Ambassadors' Wives Urge Asma al-Assad: Speak out for Peace [VIDEO]
The wives of UN ambassadors from Britain and Germany have released a video calling on Syria's first lady, Asma al-Assad, to stop her husband's violent crackdown on the opposition and plead for peace.
The video asks viewers to sign a petition at www.change.org, demanding the London-born first lady "speak out for peace and stop the bloodshed".
The footage contrasts images of Mrs Assad's lavish lifestyle against images of Syrians fleeing the violence and of those injured and killed as a result of the crackdown, including images of children, which has led to UN calls for more monitors to be deployed in Syria.
"Some women struggle for their image and some women struggle for survival," it states.
The four-minute video shows the first lady preaching peace in past discourses and asks, "What happened to you, Asma?"
"Stand up for peace, Asma. Speak out now. For the sake of your people. Stop your husband," the video pleads. "Stop being a bystander. No one cares about your image. We care about your action."
The video was produced by Sheila Lyall Grant, wife of Britain's UN ambassador Sir Mark Lyall Grant, and Huberta von Voss-Wittig, wife of Germany's UN ambassador Peter Wittig.
The two women said in a letter accompanying the video that Asma, who once championed women's equality and children rights, could not continue to "hide behind her husband".
"We are asking Asma Assad to take a risk, too, and to say openly: stop the bloodshed, stop it right now," Voss-Wittig and Lyall Grant said.
On International's Women Day last month, Amnesty International also called Mrs Assad to take a stand and condemn the regime's human rights violations taking place in Syria.
Activist Publishes Open Letter to Syria's First Lady
A London-based writer of Middle Eastern origin, who uses the pseudonym Shahrazad, has designed a poster expressing her anger over the Syrian first lady's silence.
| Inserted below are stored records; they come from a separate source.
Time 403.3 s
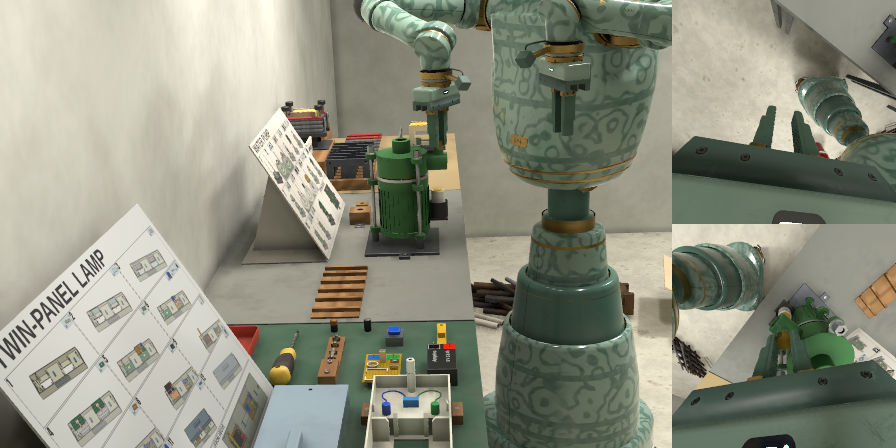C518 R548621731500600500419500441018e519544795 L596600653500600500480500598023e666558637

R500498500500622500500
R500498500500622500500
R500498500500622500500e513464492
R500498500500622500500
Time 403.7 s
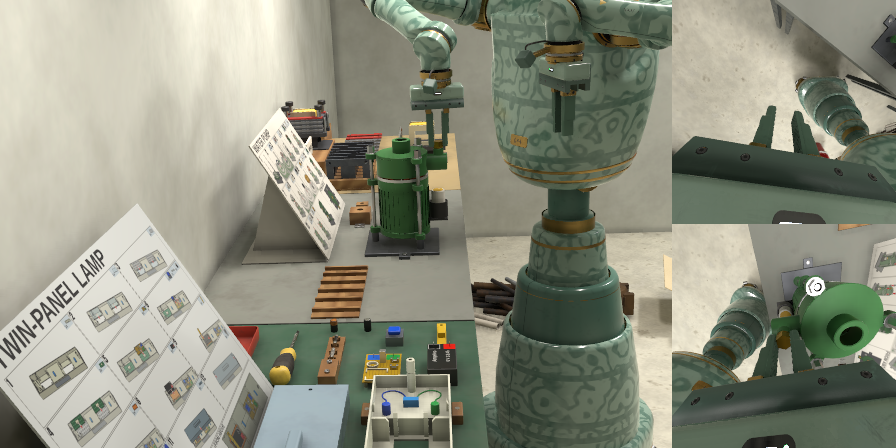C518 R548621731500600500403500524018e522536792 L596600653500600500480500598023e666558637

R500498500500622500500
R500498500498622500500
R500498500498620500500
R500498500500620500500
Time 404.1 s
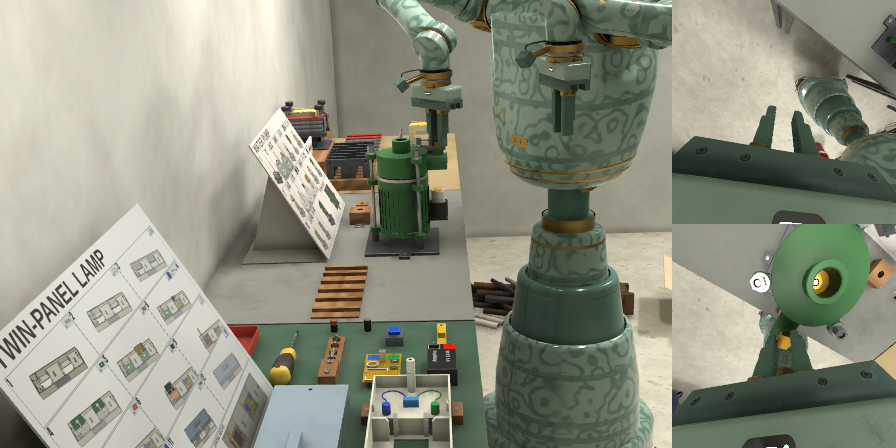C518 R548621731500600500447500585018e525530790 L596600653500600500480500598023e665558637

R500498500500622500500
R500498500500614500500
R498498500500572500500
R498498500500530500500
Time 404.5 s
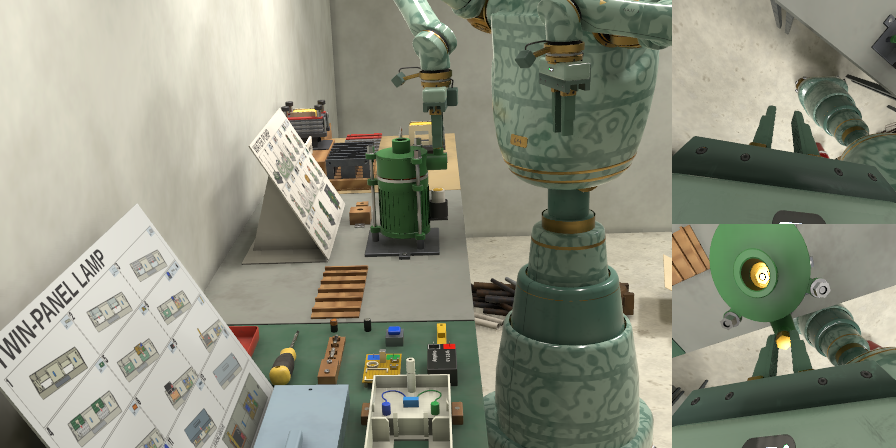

The author, who once participated in a bike ride for peace along with the first lady, wrote on the poster: "We could have been more than friends; we could have been sisters. But you are a sister no longer."
"Meanwhile, the bloodletting continues unabated," the poster said. "But this time it is not a hairdresser like Mrs Ben Ali [wife of former Tunisian president Zine El Abidine Ben Ali] propping up a regime but a western-educated, British born first lady, a former banker with populist pretensions and Chanel agates round her neck, whose Sunni family, iornically, originates from Homs, the very worst of Syria's killing fields."
According to Shahrazad, Mrs Assad's office issued an e-mail responding to critics who asked her to stand up to her husband. It allegedly said: "The president is the president of Syria, not a faction of Syrians and the first lady supports him in that role."
Born and raised in London, Mrs Assad married the Syrian head of state in 2000, the year he was installed as president.
Once seen as a defender of women and human rights, the former investment banker has been increasingly criticised for standing by her husband throughout the government-led crackdown on protesters and opposition members.
While there had been rumours that she was being held as a virtual prisoner by Assad and his regime, leaked e-mails showed that, in the midst of the violence, the first lady was busy buying thousands of dollars worth of luxury products.